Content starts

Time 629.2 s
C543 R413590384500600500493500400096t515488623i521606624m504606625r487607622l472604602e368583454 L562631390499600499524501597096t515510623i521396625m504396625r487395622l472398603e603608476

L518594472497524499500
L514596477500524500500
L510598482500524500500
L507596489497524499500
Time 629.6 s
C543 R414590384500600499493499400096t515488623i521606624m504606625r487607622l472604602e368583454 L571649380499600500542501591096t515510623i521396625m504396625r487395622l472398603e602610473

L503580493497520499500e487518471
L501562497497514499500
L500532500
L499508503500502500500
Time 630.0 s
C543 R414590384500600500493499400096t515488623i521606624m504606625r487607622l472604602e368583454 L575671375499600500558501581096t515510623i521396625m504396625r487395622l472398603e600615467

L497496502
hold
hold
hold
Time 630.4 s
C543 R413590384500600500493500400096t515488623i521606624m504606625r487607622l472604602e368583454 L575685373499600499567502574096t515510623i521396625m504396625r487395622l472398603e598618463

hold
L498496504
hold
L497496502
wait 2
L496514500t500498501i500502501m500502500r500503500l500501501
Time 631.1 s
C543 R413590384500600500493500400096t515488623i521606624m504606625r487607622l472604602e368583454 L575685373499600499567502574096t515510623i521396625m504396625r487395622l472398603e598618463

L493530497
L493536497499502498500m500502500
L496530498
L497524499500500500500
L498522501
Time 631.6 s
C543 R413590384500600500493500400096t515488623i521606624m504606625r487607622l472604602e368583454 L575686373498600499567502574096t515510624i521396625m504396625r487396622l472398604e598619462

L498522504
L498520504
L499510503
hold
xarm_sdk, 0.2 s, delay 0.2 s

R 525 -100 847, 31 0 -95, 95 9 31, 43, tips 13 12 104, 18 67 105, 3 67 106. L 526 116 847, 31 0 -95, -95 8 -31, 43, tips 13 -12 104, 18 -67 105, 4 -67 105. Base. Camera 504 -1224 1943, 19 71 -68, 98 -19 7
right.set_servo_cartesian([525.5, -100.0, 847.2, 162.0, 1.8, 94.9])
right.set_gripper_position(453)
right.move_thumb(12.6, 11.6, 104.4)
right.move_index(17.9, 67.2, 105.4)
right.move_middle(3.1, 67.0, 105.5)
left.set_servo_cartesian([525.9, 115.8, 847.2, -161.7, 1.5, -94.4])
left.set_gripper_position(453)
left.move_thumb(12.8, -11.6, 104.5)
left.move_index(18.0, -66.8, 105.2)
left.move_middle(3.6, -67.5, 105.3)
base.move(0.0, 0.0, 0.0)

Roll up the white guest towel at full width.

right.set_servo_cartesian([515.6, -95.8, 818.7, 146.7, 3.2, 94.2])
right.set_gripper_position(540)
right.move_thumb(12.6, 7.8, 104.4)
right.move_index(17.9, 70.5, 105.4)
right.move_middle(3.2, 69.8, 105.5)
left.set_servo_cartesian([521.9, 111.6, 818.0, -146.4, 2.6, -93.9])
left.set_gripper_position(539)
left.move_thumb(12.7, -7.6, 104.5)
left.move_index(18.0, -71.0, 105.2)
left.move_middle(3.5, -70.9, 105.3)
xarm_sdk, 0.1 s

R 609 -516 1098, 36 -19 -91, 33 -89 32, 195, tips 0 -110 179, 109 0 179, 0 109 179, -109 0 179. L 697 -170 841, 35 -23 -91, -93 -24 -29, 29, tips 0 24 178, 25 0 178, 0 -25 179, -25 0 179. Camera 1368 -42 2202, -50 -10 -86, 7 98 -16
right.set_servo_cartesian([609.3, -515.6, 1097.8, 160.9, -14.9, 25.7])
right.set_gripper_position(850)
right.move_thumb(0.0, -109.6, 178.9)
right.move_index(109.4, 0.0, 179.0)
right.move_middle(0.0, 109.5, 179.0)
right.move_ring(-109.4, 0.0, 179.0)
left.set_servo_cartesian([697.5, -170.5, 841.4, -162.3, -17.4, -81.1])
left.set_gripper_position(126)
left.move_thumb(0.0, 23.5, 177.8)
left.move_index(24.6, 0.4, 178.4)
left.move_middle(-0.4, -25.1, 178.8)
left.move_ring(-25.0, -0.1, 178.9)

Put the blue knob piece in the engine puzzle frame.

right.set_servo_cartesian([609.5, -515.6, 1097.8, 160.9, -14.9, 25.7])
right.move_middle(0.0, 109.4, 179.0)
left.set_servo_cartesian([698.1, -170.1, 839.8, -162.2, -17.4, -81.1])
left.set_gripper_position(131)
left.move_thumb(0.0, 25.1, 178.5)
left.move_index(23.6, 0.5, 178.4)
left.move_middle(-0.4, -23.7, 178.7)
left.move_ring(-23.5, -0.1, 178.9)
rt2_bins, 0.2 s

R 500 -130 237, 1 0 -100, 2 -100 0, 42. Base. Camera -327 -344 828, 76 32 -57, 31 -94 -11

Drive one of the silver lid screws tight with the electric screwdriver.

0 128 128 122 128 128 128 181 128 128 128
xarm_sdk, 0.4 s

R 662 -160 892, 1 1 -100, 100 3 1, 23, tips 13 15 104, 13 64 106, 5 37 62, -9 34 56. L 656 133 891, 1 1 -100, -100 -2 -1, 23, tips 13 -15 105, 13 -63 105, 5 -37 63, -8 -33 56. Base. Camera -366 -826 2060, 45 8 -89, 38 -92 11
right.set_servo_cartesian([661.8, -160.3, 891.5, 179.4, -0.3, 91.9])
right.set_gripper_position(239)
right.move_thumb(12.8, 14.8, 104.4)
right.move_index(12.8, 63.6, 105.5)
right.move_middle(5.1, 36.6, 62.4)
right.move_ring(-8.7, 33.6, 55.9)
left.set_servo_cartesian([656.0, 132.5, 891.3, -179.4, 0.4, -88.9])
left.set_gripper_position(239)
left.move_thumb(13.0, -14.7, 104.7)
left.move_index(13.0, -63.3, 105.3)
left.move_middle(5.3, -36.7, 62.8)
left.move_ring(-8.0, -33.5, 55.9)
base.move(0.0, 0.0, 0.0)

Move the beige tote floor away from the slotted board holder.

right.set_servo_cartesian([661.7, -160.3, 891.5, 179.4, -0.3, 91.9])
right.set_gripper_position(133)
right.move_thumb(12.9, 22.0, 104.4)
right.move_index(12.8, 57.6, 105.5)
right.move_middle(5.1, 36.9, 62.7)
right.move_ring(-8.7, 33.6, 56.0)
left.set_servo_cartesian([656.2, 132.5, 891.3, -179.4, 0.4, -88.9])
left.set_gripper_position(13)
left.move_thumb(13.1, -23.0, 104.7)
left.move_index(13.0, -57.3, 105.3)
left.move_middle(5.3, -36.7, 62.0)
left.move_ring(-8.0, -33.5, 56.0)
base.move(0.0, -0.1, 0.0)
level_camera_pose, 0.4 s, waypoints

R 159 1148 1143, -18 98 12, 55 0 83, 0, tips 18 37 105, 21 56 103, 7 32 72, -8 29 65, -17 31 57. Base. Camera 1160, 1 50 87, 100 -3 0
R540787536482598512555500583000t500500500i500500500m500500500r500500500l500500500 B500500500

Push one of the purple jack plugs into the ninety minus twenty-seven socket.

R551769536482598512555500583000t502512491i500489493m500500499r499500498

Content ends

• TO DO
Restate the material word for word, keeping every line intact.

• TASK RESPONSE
Time 629.2 s
C543 R413590384500600500493500400096t515488623i521606624m504606625r487607622l472604602e368583454 L562631390499600499524501597096t515510623i521396625m504396625r487395622l472398603e603608476

L518594472497524499500
L514596477500524500500
L510598482500524500500
L507596489497524499500
Time 629.6 s
C543 R414590384500600499493499400096t515488623i521606624m504606625r487607622l472604602e368583454 L571649380499600500542501591096t515510623i521396625m504396625r487395622l472398603e602610473

L503580493497520499500e487518471
L501562497497514499500
L500532500
L499508503500502500500
Time 630.0 s
C543 R414590384500600500493499400096t515488623i521606624m504606625r487607622l472604602e368583454 L575671375499600500558501581096t515510623i521396625m504396625r487395622l472398603e600615467

L497496502
hold
hold
hold
Time 630.4 s
C543 R413590384500600500493500400096t515488623i521606624m504606625r487607622l472604602e368583454 L575685373499600499567502574096t515510623i521396625m504396625r487395622l472398603e598618463

hold
L498496504
hold
L497496502
wait 2
L496514500t500498501i500502501m500502500r500503500l500501501
Time 631.1 s
C543 R413590384500600500493500400096t515488623i521606624m504606625r487607622l472604602e368583454 L575685373499600499567502574096t515510623i521396625m504396625r487395622l472398603e598618463

L493530497
L493536497499502498500m500502500
L496530498
L497524499500500500500
L498522501
Time 631.6 s
C543 R413590384500600500493500400096t515488623i521606624m504606625r487607622l472604602e368583454 L575686373498600499567502574096t515510624i521396625m504396625r487396622l472398604e598619462

L498522504
L498520504
L499510503
hold
xarm_sdk, 0.2 s, delay 0.2 s

R 525 -100 847, 31 0 -95, 95 9 31, 43, tips 13 12 104, 18 67 105, 3 67 106. L 526 116 847, 31 0 -95, -95 8 -31, 43, tips 13 -12 104, 18 -67 105, 4 -67 105. Base. Camera 504 -1224 1943, 19 71 -68, 98 -19 7
right.set_servo_cartesian([525.5, -100.0, 847.2, 162.0, 1.8, 94.9])
right.set_gripper_position(453)
right.move_thumb(12.6, 11.6, 104.4)
right.move_index(17.9, 67.2, 105.4)
right.move_middle(3.1, 67.0, 105.5)
left.set_servo_cartesian([525.9, 115.8, 847.2, -161.7, 1.5, -94.4])
left.set_gripper_position(453)
left.move_thumb(12.8, -11.6, 104.5)
left.move_index(18.0, -66.8, 105.2)
left.move_middle(3.6, -67.5, 105.3)
base.move(0.0, 0.0, 0.0)

Roll up the white guest towel at full width.

right.set_servo_cartesian([515.6, -95.8, 818.7, 146.7, 3.2, 94.2])
right.set_gripper_position(540)
right.move_thumb(12.6, 7.8, 104.4)
right.move_index(17.9, 70.5, 105.4)
right.move_middle(3.2, 69.8, 105.5)
left.set_servo_cartesian([521.9, 111.6, 818.0, -146.4, 2.6, -93.9])
left.set_gripper_position(539)
left.move_thumb(12.7, -7.6, 104.5)
left.move_index(18.0, -71.0, 105.2)
left.move_middle(3.5, -70.9, 105.3)
xarm_sdk, 0.1 s

R 609 -516 1098, 36 -19 -91, 33 -89 32, 195, tips 0 -110 179, 109 0 179, 0 109 179, -109 0 179. L 697 -170 841, 35 -23 -91, -93 -24 -29, 29, tips 0 24 178, 25 0 178, 0 -25 179, -25 0 179. Camera 1368 -42 2202, -50 -10 -86, 7 98 -16
right.set_servo_cartesian([609.3, -515.6, 1097.8, 160.9, -14.9, 25.7])
right.set_gripper_position(850)
right.move_thumb(0.0, -109.6, 178.9)
right.move_index(109.4, 0.0, 179.0)
right.move_middle(0.0, 109.5, 179.0)
right.move_ring(-109.4, 0.0, 179.0)
left.set_servo_cartesian([697.5, -170.5, 841.4, -162.3, -17.4, -81.1])
left.set_gripper_position(126)
left.move_thumb(0.0, 23.5, 177.8)
left.move_index(24.6, 0.4, 178.4)
left.move_middle(-0.4, -25.1, 178.8)
left.move_ring(-25.0, -0.1, 178.9)

Put the blue knob piece in the engine puzzle frame.

right.set_servo_cartesian([609.5, -515.6, 1097.8, 160.9, -14.9, 25.7])
right.move_middle(0.0, 109.4, 179.0)
left.set_servo_cartesian([698.1, -170.1, 839.8, -162.2, -17.4, -81.1])
left.set_gripper_position(131)
left.move_thumb(0.0, 25.1, 178.5)
left.move_index(23.6, 0.5, 178.4)
left.move_middle(-0.4, -23.7, 178.7)
left.move_ring(-23.5, -0.1, 178.9)
rt2_bins, 0.2 s

R 500 -130 237, 1 0 -100, 2 -100 0, 42. Base. Camera -327 -344 828, 76 32 -57, 31 -94 -11

Drive one of the silver lid screws tight with the electric screwdriver.

0 128 128 122 128 128 128 181 128 128 128
xarm_sdk, 0.4 s

R 662 -160 892, 1 1 -100, 100 3 1, 23, tips 13 15 104, 13 64 106, 5 37 62, -9 34 56. L 656 133 891, 1 1 -100, -100 -2 -1, 23, tips 13 -15 105, 13 -63 105, 5 -37 63, -8 -33 56. Base. Camera -366 -826 2060, 45 8 -89, 38 -92 11
right.set_servo_cartesian([661.8, -160.3, 891.5, 179.4, -0.3, 91.9])
right.set_gripper_position(239)
right.move_thumb(12.8, 14.8, 104.4)
right.move_index(12.8, 63.6, 105.5)
right.move_middle(5.1, 36.6, 62.4)
right.move_ring(-8.7, 33.6, 55.9)
left.set_servo_cartesian([656.0, 132.5, 891.3, -179.4, 0.4, -88.9])
left.set_gripper_position(239)
left.move_thumb(13.0, -14.7, 104.7)
left.move_index(13.0, -63.3, 105.3)
left.move_middle(5.3, -36.7, 62.8)
left.move_ring(-8.0, -33.5, 55.9)
base.move(0.0, 0.0, 0.0)

Move the beige tote floor away from the slotted board holder.

right.set_servo_cartesian([661.7, -160.3, 891.5, 179.4, -0.3, 91.9])
right.set_gripper_position(133)
right.move_thumb(12.9, 22.0, 104.4)
right.move_index(12.8, 57.6, 105.5)
right.move_middle(5.1, 36.9, 62.7)
right.move_ring(-8.7, 33.6, 56.0)
left.set_servo_cartesian([656.2, 132.5, 891.3, -179.4, 0.4, -88.9])
left.set_gripper_position(13)
left.move_thumb(13.1, -23.0, 104.7)
left.move_index(13.0, -57.3, 105.3)
left.move_middle(5.3, -36.7, 62.0)
left.move_ring(-8.0, -33.5, 56.0)
base.move(0.0, -0.1, 0.0)
level_camera_pose, 0.4 s, waypoints

R 159 1148 1143, -18 98 12, 55 0 83, 0, tips 18 37 105, 21 56 103, 7 32 72, -8 29 65, -17 31 57. Base. Camera 1160, 1 50 87, 100 -3 0
R540787536482598512555500583000t500500500i500500500m500500500r500500500l500500500 B500500500

Push one of the purple jack plugs into the ninety minus twenty-seven socket.

R551769536482598512555500583000t502512491i500489493m500500499r499500498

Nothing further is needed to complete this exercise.